Here's what you need to know to protect your infants and toddlers from sun damage, from the dermatology experts at Children's Hospital Colorado:

2 months

  • Sunburns during childhood dangerously increase the risk of developing skin cancer later in life.
  • It is much easier for infants and young children to get sunburned than adults. Please contact your healthcare provider if your child becomes severely sunburned with blisters.
  • Be sure to keep your child out of the sun.

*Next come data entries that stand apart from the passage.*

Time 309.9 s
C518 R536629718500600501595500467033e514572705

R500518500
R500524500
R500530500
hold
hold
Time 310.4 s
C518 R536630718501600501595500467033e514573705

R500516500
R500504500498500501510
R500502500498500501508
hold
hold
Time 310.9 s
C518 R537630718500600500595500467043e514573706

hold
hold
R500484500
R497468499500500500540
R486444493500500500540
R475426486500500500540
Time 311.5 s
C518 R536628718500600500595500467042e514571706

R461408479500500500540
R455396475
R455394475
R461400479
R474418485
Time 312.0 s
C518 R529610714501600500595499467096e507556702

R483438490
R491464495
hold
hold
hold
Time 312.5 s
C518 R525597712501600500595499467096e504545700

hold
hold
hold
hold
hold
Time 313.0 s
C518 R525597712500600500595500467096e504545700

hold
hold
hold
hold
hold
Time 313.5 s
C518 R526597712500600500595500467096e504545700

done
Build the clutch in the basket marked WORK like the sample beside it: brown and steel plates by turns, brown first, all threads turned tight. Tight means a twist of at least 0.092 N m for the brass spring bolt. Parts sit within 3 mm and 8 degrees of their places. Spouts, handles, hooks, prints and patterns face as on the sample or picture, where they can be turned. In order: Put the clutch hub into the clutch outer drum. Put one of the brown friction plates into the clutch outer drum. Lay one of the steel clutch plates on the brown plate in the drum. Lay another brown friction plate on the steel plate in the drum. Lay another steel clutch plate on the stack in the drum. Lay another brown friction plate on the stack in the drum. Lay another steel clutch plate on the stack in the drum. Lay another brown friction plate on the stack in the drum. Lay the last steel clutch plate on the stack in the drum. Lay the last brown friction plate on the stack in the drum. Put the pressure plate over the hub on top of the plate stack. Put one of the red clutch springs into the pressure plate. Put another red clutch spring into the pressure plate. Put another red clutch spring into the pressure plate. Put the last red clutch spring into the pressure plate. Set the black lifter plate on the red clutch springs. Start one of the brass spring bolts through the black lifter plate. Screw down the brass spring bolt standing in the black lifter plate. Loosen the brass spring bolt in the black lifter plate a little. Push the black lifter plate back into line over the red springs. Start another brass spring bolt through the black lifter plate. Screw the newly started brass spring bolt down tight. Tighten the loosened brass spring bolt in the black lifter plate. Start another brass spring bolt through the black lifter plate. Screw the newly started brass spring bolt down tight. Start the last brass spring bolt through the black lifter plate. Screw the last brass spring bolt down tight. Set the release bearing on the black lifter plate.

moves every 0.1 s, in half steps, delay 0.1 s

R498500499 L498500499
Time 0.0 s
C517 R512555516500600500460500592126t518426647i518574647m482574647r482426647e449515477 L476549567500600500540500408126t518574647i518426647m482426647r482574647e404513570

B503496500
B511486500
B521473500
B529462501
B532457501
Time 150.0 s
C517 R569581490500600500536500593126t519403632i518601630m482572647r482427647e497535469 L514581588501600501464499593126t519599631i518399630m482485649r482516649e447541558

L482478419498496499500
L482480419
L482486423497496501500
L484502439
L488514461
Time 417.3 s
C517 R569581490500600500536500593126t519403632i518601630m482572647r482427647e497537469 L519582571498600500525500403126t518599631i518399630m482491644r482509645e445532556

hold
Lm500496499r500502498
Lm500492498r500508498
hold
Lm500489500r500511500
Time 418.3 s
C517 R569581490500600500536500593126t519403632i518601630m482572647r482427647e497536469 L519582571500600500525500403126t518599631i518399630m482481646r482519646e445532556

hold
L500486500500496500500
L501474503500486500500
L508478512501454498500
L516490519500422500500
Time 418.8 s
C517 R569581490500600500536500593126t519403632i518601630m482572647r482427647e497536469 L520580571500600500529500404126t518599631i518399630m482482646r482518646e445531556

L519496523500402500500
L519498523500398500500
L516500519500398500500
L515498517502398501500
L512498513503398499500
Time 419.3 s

Cover his/her body in clothing or light blankets, and always keep a hat on your child when he/she is outside.
  • Also, be sure to use a stroller or carriage with a hood, and avoid the sunniest part of the day, between 10 a.m. and 3 pm.

4 months

  • Remember, it’s extremely important to limit your child’s time in the sun, and try to plan activities for before 10 a.m. and after 3 p.m. to avoid the sun’s most intense rays.
  • Have you had difficulty keeping your child out of the sun?
  • Also, don’t forget to cover your baby in clothing or blankets, put a hat on him/her, and use a covered stroller or carriage.

6 months

  • Your child is going to be mobile soon, it will be even more important to be careful to protect him/her from the sun.
  • You should start using sunscreen now. Be sure to apply the sunscreen to all exposed skin (including scalp and ears) at least 30 minutes before going out into the sun, and use sunscreen that is at least SPF 15. The first time you use the sunscreen watch to see if a rash occurs. Rashes occur rarely, but if one does, contact your healthcare provider who can help you find a more appropriate sunscreen for you child.
  • Also, don’t forget to use the other sun protection methods of covering you baby with clothes or blankets, using hats, limiting time in the sun, and avoiding the sun in the middle of the day. Sunscreen should be used in addition to these other methods, not in place of them.
  • If your child has a daycare provider, you should discuss sun protection with them. You may want to apply sunscreen to your child before you drop them off, if you are not sure that they will apply it.

12 months

  • Remember, suntanned skin is not a sign of good health. It is a sign of skin damage.
  • Keep your child’s skin protected by dressing him/her in lightweight, tightly woven clothing that covers his/her arms and legs.
  • Have you had any difficulty using sunscreen? You should always carry it in your diaper bag. 
  • Also, remember to put a hat on your child, limit time in the sun, and avoid the sun in the middle of the day.

18 months

  • Remember that the sun is most intense between 10am and 3pm even if it’s not hot outside, and even on cloudy day. How much time is your child spending outside between 10 a.m. and 3 p.m.?
  • Be sure to always find shady places for your child to rest or play when outside.
  • Keep using a combination of clothing, hats and sunscreen to protect your child’s skin, and limit their time in the sun.

24 months

  • Are you still using sunscreen? Are you having trouble keeping a hat on him/her? How much time is he/she spending outside each day?
  • You should start telling your child that it’s important not to let the sun hurt his/her skin. The good habits you are starting now will keep you child healthy his/her whole life.

36 months

  • Make sunscreen use a daily habit like brushing teeth. Put sunscreen on your child every morning before he/she goes out to play or to daycare. Your child can start practicing putting sunscreen on him/herself, but you should watch to make sure they do a good job.
  • Provide your child with a wide-brimmed hat, sunglasses, SPF 15+ sunscreen and lip balm in his/her backpack.
  • Remind your child to use his/her sun safety gear everyday. Talk to you child about how important it is to protect his/her skin from tanning and sunburn.